Indeed! By I digress. To recap, my data is a kind of externality to purchasing transactions, just like attention is an externality to my reading, watching or listening to something else. Marketing lives off my data, advertising lives off my attention. My data (and by extension me) is not respected because companies can trade it as a commodity without paying for it. The way to address this is not to make them pay for the data (and create many snake oil intermediaries in the process) but to make it possible for companies to enter into relationships with the true owners of the data.
So what is to be done? How to internalise the externality? How do I regain control over something that originates from me and is used in my transactions with others? This is the stuff of VRM.

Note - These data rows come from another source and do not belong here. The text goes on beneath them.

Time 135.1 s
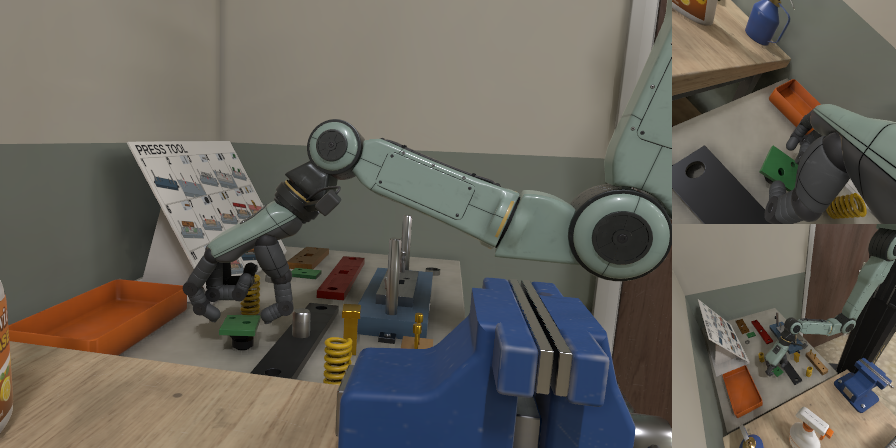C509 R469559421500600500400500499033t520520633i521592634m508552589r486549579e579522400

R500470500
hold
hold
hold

Broadly speaking, it is about finding tools & technology to give the individual sovereignty over his data, so he can exercise choice over who gets to see it and under what circumstances. This will change the balance of powers and eventually demonstrate to companies that respecting people’s data (and by extension them), they can make more money.
—-
* Definition of externality: Economic theory considers any voluntary exchange to be mutually beneficial to both parties, for example a buyer and seller. Any exchange, however, can result in additional positive or negative effects on third parties. Those who suffer from external costs do so involuntarily, while those who enjoy external benefits do so at no cost. Data is an externality without the third party, where the afffected party is also participating in the transaction. So not an exact theoretical match, but perhaps still helpful in understanding how we got to the point where ‘free services’ feel entitled to their users data.